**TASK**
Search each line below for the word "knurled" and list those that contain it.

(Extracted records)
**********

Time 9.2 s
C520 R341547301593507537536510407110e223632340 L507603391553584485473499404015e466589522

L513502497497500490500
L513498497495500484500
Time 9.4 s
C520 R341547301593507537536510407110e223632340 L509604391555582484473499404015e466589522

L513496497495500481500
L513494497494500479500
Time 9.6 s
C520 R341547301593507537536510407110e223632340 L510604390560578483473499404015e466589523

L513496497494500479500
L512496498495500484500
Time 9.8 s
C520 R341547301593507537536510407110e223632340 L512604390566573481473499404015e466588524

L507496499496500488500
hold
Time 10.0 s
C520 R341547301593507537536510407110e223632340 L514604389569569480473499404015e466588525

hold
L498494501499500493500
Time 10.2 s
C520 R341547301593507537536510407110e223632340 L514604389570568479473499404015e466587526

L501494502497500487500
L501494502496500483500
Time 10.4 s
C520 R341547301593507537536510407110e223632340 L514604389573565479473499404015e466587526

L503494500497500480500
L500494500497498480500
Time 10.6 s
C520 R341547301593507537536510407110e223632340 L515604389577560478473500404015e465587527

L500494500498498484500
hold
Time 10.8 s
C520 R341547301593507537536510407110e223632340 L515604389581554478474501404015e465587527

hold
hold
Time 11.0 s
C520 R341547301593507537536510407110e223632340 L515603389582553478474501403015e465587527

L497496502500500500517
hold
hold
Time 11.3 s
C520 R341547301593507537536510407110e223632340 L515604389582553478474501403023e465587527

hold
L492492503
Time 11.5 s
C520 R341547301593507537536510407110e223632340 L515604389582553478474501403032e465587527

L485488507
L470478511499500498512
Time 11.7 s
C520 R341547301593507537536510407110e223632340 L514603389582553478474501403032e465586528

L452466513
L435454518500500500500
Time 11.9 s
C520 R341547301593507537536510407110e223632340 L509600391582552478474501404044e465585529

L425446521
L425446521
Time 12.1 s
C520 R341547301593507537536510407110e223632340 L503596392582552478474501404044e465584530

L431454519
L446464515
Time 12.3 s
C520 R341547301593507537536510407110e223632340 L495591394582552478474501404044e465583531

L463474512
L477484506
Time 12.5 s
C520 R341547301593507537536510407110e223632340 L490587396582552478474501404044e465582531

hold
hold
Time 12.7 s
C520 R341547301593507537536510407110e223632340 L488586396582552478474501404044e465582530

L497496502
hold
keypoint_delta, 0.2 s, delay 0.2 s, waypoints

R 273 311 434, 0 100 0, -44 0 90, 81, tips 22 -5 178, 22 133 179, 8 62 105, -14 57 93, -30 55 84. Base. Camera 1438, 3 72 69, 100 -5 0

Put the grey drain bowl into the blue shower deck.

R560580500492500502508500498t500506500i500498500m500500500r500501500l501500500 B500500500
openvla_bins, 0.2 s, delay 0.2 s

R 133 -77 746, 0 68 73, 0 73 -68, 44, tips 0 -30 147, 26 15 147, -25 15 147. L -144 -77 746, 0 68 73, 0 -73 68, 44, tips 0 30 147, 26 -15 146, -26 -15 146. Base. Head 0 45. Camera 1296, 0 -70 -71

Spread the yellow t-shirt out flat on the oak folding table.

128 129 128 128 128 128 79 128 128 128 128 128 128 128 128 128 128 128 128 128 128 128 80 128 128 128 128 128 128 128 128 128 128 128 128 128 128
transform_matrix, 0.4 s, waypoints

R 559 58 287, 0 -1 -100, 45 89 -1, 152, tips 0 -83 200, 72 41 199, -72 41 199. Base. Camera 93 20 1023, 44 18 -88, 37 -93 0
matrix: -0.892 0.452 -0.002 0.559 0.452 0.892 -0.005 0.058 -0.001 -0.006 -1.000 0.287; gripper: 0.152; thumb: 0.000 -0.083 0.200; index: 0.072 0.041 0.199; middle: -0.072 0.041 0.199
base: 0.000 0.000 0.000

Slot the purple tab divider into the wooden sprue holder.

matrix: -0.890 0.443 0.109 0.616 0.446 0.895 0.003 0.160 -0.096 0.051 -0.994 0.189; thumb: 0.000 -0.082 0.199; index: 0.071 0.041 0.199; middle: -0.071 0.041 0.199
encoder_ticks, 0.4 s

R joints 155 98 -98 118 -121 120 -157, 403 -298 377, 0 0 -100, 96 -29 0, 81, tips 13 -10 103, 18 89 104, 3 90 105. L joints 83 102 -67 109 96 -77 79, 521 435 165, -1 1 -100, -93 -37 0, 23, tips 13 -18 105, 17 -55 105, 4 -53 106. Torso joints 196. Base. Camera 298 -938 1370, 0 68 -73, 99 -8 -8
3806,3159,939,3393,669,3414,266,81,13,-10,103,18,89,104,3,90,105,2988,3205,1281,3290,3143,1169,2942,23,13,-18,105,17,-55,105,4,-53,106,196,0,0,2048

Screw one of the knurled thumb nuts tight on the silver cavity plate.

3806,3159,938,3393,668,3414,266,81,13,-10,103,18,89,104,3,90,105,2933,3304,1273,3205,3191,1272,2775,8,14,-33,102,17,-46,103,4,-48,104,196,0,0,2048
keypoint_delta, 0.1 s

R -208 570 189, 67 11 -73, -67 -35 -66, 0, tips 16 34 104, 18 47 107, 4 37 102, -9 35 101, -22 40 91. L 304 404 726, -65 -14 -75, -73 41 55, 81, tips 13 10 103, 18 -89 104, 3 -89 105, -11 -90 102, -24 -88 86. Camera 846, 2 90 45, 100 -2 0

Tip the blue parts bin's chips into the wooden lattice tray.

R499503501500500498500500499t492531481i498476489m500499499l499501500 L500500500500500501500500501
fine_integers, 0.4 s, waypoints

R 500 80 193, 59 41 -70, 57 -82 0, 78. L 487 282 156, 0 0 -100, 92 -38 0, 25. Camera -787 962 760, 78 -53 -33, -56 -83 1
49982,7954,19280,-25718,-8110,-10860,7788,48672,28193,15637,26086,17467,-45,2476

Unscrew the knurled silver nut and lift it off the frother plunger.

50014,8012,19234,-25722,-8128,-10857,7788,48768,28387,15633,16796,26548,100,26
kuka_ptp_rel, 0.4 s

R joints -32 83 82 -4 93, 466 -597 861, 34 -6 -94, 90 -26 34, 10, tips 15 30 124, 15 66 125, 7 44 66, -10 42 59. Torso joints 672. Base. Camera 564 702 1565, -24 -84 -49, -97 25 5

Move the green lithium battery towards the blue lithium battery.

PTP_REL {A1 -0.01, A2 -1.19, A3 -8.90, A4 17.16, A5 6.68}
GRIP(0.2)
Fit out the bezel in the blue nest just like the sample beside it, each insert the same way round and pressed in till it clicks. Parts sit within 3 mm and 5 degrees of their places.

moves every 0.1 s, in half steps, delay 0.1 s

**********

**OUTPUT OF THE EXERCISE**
Screw one of the knurled thumb nuts tight on the silver cavity plate.
Unscrew the knurled silver nut and lift it off the frother plunger.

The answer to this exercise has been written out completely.